My parents were in independent living and dad was still driving with early dementia. I just knew he was going to be one of those elders that went for a trip to the neighborhood store but ended up several states away. At the time I didn't voice my concerns to my father (according to him he was perfectly capable of driving. AAAAAUUUUUUGH). I'd ask my mom from time to time and voice my concerns and of course she'd continue to ride with him as long as she felt safe - ya just gotta love it! Luckily nothing ever happened and I did get him to volunteer to give up driving. Of course, he complained for the next of year that I made him quit driving- I forced him to volunteer.
The family can try and get in home help, if that is refused, someone should call the appropriate gov agency to do an evaluation of their situation. I wouldn't think the authorities wouldn't appoint a guardian/conservator for them without working with the family first.
The family needs to present a united front and continue try and convince them they deserve a better and safer life. Good luck.
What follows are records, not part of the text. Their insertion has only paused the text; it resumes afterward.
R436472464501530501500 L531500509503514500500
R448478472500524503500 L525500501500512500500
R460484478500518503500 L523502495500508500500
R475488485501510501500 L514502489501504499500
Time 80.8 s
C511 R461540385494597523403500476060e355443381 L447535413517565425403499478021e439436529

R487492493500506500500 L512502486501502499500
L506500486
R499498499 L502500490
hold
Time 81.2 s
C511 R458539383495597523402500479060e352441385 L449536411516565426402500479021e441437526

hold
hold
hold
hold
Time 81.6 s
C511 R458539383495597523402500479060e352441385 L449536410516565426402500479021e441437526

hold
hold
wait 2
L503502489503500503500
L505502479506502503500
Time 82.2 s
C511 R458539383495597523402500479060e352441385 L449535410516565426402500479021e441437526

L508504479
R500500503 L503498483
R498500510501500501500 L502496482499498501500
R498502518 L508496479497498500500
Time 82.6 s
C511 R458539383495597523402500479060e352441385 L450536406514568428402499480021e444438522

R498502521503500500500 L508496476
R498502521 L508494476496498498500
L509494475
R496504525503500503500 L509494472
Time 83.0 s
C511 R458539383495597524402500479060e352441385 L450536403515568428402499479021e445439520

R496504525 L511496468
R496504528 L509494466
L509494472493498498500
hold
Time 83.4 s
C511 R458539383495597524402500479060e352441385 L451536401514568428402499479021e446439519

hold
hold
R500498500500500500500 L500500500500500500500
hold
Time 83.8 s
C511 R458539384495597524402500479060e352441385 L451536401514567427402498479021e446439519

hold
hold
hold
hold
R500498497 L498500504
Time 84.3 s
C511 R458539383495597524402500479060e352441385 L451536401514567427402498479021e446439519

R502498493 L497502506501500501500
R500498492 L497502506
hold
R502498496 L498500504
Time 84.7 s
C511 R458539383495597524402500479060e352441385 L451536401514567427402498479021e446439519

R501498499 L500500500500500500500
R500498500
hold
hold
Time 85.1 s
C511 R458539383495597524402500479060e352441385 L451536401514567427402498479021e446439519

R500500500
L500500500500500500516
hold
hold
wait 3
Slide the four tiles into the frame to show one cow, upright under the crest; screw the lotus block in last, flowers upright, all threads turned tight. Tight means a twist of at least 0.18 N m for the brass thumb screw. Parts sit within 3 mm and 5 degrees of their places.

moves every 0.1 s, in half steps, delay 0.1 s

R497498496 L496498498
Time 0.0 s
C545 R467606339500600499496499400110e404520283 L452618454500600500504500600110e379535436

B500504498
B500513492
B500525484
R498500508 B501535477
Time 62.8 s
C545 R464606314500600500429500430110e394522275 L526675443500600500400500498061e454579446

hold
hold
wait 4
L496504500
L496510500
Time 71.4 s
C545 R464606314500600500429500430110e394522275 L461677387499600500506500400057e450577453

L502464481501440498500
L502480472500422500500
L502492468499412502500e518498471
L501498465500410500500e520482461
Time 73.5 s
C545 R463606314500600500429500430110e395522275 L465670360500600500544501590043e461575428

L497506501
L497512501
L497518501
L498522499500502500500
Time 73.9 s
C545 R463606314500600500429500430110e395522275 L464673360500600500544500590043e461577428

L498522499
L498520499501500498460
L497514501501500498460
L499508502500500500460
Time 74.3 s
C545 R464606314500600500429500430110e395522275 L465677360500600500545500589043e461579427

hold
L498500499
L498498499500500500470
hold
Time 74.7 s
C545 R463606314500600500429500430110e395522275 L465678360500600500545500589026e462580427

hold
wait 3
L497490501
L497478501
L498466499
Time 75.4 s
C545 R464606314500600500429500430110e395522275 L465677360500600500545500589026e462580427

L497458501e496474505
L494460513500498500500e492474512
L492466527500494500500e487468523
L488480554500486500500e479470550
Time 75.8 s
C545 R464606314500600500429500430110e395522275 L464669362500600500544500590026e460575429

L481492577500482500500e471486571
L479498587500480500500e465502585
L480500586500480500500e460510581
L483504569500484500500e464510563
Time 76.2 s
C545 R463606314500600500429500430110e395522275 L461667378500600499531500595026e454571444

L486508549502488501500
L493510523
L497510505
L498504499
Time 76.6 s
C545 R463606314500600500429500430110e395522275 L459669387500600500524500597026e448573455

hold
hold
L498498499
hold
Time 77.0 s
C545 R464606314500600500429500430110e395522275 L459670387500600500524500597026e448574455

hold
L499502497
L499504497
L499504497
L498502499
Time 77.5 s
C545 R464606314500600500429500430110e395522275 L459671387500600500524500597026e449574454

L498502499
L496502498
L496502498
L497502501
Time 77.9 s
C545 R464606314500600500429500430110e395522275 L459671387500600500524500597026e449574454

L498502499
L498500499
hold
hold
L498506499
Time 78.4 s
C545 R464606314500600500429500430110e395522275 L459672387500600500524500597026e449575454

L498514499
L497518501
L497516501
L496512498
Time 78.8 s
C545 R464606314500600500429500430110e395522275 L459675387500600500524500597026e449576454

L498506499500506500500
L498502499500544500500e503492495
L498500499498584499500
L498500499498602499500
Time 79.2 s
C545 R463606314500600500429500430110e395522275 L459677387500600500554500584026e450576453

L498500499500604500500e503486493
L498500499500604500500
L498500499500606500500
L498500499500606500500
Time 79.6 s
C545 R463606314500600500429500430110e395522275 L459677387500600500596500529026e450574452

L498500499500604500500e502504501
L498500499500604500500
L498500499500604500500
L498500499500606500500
Does Gma realize that the state will take guardianship and neither she nor her kids will have ANY say in where they end up? (This is unlikely to happen, but CAN. I might tell a therapeutic fib strong enough to get her to make a move).
That's sad. She is endangering her own life. Has she always been this submissive?
If someone (one of the "kids") showed up and offered her a ride to the IL facility, would she take the opportunity to move, or even to look?
I suspect I will get snarky replies from some other readers but I stand by my statement.